Affiliation:
1. Teachers College, Columbia
Abstract
The recent discussion paper on teachers presented at the United Nations Transforming Education Summit emphasizes the inclusion of teachers in social dialogue at the global and local levels. However, the requisite structural arrangements are not yet in place for teachers' voices to be heard or their perspectives acted on, especially in humanitarian settings. Only now are humanitarian actors beginning to understand the ways in which teachers respond to and work during complex emergencies. Humanitarian actors are also coming to realize how rarely teachers' perspectives inform the technical guidance documents that determine the conditions in which they work (Adelman 2019; Falk, Shephard, and Mendenhall 2022; Pherali, Abu Moghli, and Chase 2020). Based on an ethnographic study with teachers who experienced the 2006 Yogyakarta earthquake in Bantul, Indonesia, this article contributes to a nascent body of literature on teachers' work, their vulnerability and resilience, and the importance of their voices during emergencies.
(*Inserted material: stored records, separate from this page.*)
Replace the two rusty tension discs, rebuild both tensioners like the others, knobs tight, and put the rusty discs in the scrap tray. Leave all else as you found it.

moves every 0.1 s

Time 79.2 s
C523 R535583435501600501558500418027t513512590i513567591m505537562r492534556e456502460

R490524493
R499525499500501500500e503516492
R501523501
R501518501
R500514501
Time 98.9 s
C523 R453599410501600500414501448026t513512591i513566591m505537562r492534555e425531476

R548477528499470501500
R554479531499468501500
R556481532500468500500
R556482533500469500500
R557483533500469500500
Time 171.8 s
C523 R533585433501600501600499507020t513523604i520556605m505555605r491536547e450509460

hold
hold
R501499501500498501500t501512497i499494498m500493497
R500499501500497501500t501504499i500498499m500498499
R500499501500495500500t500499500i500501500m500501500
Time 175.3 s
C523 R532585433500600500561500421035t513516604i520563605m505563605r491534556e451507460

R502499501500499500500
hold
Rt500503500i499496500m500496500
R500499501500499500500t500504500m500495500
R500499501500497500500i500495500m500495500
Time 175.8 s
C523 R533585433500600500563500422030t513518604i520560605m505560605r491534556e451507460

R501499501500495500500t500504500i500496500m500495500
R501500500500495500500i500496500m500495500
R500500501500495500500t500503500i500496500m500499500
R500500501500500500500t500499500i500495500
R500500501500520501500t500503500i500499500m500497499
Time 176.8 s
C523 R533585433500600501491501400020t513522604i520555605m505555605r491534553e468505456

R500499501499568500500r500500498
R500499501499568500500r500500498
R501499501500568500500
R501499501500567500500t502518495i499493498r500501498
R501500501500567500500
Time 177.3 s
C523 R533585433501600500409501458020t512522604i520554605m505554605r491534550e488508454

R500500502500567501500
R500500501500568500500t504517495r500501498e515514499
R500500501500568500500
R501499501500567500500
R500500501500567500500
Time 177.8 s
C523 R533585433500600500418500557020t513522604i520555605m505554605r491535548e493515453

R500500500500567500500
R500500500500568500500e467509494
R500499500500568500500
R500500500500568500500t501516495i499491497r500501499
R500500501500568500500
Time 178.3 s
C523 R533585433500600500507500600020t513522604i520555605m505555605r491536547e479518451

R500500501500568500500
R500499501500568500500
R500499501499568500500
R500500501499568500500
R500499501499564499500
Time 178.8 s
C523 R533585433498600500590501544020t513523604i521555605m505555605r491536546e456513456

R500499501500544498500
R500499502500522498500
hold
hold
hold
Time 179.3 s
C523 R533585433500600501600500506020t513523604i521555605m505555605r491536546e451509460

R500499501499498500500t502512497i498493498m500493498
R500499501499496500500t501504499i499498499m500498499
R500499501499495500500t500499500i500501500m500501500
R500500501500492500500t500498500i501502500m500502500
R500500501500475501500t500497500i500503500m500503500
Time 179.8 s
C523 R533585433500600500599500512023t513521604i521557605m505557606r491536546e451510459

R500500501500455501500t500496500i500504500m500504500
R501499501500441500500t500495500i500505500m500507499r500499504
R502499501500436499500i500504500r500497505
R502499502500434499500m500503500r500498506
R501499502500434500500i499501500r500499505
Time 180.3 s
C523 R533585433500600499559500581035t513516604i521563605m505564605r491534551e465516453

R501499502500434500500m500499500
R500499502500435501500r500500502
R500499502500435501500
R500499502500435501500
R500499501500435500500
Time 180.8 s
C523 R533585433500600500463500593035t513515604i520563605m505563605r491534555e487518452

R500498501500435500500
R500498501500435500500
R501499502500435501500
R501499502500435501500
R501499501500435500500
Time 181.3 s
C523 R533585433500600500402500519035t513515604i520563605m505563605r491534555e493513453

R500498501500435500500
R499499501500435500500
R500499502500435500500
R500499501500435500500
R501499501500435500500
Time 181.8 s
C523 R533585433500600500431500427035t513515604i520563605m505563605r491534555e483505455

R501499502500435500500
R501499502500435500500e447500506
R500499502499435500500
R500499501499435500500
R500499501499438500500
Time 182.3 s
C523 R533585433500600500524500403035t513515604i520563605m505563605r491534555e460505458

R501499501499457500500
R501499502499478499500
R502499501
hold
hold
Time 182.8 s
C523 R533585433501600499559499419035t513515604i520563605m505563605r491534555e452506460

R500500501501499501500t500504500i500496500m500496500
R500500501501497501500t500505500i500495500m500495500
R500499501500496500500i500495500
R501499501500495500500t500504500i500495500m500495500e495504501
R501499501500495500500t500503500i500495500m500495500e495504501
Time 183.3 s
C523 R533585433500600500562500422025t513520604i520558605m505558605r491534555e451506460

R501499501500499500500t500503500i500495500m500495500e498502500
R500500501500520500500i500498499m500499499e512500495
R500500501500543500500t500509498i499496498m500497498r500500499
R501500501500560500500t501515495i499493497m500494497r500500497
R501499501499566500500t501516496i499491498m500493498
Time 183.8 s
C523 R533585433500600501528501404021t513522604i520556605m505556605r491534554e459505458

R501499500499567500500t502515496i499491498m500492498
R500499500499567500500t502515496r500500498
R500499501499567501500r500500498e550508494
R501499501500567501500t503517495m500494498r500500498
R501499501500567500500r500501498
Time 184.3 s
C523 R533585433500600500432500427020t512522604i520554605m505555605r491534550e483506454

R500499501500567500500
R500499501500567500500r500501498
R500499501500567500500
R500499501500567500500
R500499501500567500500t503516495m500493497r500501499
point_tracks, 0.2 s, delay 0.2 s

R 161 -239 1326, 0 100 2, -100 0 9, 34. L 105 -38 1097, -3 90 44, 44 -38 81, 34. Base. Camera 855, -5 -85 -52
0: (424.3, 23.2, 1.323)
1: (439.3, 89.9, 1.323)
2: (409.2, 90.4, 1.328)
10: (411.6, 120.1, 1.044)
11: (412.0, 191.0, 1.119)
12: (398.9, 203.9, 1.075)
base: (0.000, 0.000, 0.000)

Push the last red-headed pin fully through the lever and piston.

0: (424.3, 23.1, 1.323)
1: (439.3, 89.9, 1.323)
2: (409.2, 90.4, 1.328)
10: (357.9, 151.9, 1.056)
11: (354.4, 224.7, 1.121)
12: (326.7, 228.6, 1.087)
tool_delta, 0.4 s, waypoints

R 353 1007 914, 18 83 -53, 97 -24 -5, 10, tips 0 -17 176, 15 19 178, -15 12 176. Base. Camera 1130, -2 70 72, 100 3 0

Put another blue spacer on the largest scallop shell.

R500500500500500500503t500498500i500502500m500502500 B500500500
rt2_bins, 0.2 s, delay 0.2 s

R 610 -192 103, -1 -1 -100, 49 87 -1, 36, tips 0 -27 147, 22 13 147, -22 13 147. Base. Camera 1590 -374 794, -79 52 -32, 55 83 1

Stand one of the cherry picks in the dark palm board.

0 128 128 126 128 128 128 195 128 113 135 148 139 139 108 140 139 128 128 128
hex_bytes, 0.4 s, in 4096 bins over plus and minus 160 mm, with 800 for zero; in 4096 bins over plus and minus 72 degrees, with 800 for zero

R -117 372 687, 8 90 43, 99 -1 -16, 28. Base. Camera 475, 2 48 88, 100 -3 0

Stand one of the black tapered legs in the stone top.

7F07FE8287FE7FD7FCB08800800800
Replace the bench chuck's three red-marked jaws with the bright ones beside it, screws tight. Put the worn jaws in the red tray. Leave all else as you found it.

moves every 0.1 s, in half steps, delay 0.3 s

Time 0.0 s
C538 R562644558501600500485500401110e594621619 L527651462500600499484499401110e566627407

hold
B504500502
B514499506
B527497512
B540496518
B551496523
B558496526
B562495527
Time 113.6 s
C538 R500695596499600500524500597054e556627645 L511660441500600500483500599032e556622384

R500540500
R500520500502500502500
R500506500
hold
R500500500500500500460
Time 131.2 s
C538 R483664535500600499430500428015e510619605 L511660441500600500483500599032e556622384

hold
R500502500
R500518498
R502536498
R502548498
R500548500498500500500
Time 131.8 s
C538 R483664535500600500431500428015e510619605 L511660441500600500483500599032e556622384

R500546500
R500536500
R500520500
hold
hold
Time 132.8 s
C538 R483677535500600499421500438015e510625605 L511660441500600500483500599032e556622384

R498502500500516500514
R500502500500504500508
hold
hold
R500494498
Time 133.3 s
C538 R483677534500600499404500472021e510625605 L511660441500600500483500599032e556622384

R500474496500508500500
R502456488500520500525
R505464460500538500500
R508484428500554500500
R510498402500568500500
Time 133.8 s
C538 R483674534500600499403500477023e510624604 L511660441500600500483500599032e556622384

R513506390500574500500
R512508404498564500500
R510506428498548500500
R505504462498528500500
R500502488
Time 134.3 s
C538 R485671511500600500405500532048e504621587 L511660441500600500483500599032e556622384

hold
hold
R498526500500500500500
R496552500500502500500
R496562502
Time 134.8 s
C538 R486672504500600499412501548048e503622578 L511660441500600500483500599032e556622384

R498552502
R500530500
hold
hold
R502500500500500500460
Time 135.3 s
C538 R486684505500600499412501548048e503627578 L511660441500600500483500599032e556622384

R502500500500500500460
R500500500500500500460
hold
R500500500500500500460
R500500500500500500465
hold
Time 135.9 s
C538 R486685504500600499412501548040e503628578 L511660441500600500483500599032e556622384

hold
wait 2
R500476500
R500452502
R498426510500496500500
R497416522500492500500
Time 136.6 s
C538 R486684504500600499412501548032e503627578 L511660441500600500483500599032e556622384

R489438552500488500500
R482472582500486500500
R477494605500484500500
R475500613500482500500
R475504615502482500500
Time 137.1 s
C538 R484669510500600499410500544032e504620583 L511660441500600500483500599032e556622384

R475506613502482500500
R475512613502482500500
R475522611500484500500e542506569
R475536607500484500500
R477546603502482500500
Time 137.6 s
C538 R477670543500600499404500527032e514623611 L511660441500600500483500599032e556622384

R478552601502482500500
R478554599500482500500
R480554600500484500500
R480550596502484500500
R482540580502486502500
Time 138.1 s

As Marchezini (2015, 370) states, "It is necessary to look at survivors not merely as affected people, but as subjects with their own cultures and coping strategies." With insights from teachers' own narratives and the recurring concept of bangkit semangat (raise the spirits), I contend that the absence of teachers' voices from global policy and guidance means that we have an inadequate understanding of teachers' agency and fail to recognize their potential to realize, reimagine, and rework global recommendations at a local level.